The appellants claim that the referee erred in not considering claims which the creditors attempted to establish as against the administrators, which were in no way referred to in the objections *517which they filed to the administrators’ account. In these proceedings the account and the objections thereto form the pleadings; and the obj'ector to an account is as much bound to set up in such objections any claims which he proposes to make against the administrator as the defendant in an action is bound to set up in his answer any •claims which he proposes to urge against the plaintiff. Therefore, the question as to whether the respondents were rightfully entitled to claim a one-half interest in the leasehold property was not before the court.

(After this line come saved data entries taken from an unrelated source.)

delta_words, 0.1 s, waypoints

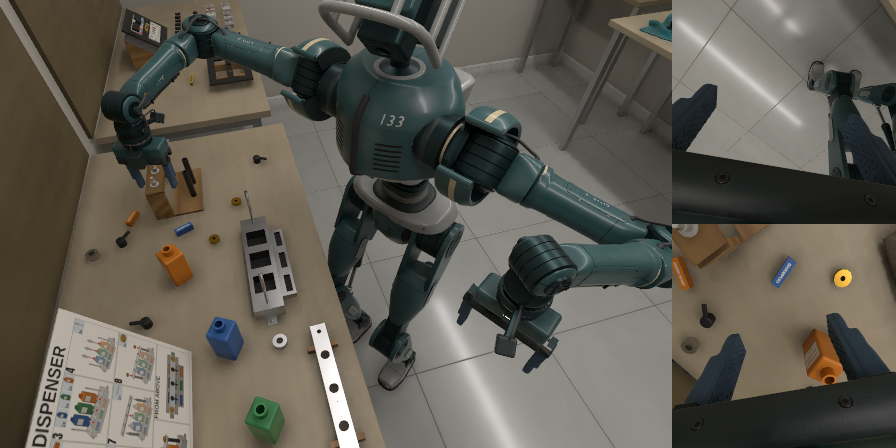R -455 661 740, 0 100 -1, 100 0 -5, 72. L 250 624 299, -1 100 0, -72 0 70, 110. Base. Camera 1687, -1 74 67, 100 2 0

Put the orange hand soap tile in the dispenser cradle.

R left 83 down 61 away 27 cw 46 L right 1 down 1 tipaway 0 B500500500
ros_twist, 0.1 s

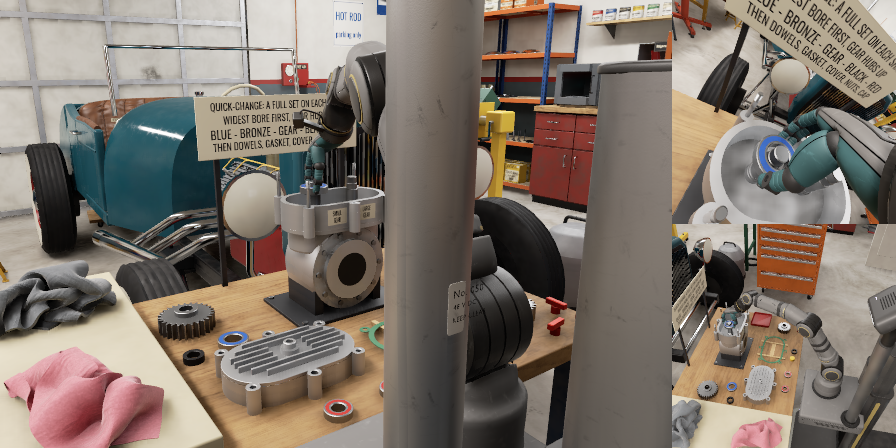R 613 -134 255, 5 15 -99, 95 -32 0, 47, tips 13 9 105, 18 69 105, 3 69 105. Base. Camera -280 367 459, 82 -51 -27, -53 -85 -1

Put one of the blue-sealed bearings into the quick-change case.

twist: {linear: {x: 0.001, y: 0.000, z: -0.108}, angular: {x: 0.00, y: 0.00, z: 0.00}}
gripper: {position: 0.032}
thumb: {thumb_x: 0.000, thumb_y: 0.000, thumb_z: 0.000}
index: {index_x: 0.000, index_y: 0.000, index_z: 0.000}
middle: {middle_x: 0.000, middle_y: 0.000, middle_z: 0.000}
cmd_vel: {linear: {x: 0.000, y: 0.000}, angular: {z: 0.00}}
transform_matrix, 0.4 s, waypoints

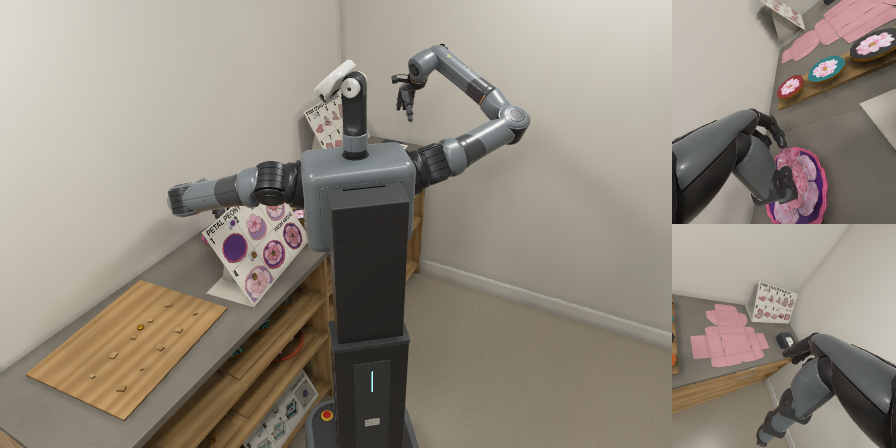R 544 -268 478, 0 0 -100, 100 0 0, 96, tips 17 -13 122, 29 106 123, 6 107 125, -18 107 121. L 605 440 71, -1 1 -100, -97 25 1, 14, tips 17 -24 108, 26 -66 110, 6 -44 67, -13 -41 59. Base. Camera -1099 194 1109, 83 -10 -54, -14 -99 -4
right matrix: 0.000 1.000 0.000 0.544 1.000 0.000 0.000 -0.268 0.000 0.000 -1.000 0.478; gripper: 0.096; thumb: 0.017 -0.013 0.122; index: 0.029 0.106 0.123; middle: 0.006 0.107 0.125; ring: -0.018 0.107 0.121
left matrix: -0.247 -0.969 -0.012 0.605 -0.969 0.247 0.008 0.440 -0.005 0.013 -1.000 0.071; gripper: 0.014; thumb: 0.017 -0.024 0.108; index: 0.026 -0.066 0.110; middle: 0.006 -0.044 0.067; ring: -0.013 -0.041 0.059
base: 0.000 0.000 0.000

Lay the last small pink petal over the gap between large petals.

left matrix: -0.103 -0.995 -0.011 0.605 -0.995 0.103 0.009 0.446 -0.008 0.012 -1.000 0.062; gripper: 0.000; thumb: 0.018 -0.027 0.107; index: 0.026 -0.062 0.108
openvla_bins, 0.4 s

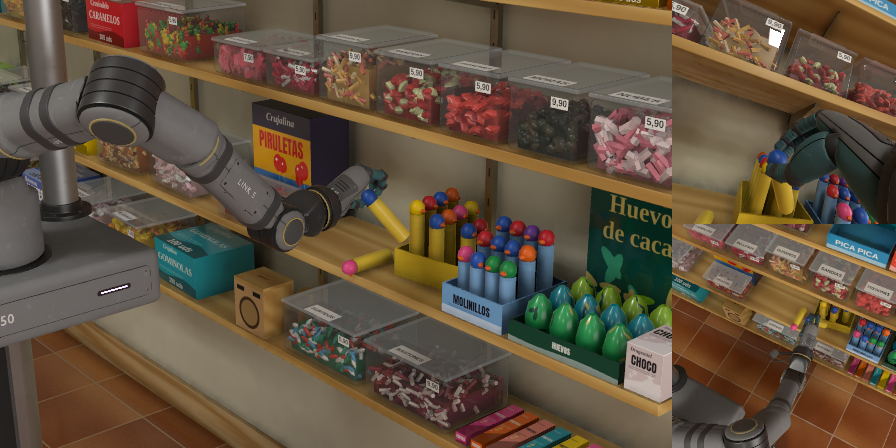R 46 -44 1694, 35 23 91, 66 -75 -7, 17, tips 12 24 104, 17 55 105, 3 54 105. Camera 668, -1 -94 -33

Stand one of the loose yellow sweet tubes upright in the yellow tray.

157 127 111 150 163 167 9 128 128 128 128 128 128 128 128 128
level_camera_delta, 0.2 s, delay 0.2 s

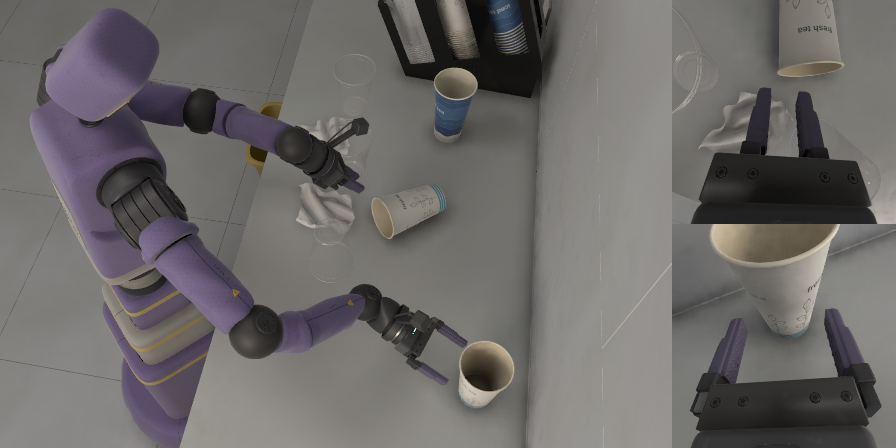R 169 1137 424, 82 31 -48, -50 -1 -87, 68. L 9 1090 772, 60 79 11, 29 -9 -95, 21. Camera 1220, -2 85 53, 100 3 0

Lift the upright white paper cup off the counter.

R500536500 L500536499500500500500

It is urged that this court upon appeal may amend the objections nuno pro tuno in order that this claim might be considered. But the court never amends pleadings nuno pro tunc for the purpose of reversing a judgment, but only for the purpose of affirmance.
There is one item, however, in this account in respect to which it seems to us that the court erred. It appeared that Archibald Johnston, who died in August, 1889, was for years prior to his decease insolvent, and that the administrators had knowledge of his insolvency. It further appeared that in 1886, for a nominal consideration, he conveyed to one Harris an interest in this leasehold estate, which Harris upon the same day conveyed to the wife of said Johnston for a like consideration. Johnston being insolvent at the time of this conveyance, the same was a fraud upon his creditors if the lease was of any value whatever; and it would appear from the transactions had by the administrators, in respect to other interests in this lease, that it was valuable. Hnder these circumstances it certainly was the duty of the administrators to take proceedings to recover this property which Johnston had disposed of in fraud of his creditors. This the administrators, with full knowledge of these facts, failed to do, and it seems to us that they are chargeable with neglect of duty.
The referee found in his opinion that the administrators were not thus chargeable apparently upon the case of O’Conner v. Gifford (117 N. Y., 275), although the record does not contain the opinion which it is stated the referee rendered upon making his report. But the case cited differs entirely in its essential facts from the one at bar. In that case the executor met the claim of negléct by showing the solvency of the testator and that the property was in possession of another party at the time of the death of the testator, who was the *518residuary legatee, the claim being made that it had been given by the testator. The executor believing the property to belong to the estate, stated the facts to his counsel, and was advised by him that he could not recover the property or its proceeds; and there was no claim that either the executor or the counsel did not act in entire good faith. It was held that the executor should not be charged with the value of this property.
In the case at bar, however, the estate was insolvent. The gift was made at a time when the administrators knew the intestate to have been insolvent, and that, therefore, it was a fraud upon the creditors. They were in possession of all the facts necessary to establish the fact of fraud. Under these circumstances it seems to us that the administrators did not fulfill their duty, and that they were bound to show some reason other than that which appeared before the referee for their failure to collect this claim.
We think, therefore, that for this error the decree of the surrogate must be reversed, and the proceedings remitted to the surrogate for further action; costs of this appeal to the appellants to abide the final event.
Barrett and Patterson, JJ., concurred.Decree reversed and proceedings remitted to the surrogate for further action; costs of this appeal to the appellants to abide the final event.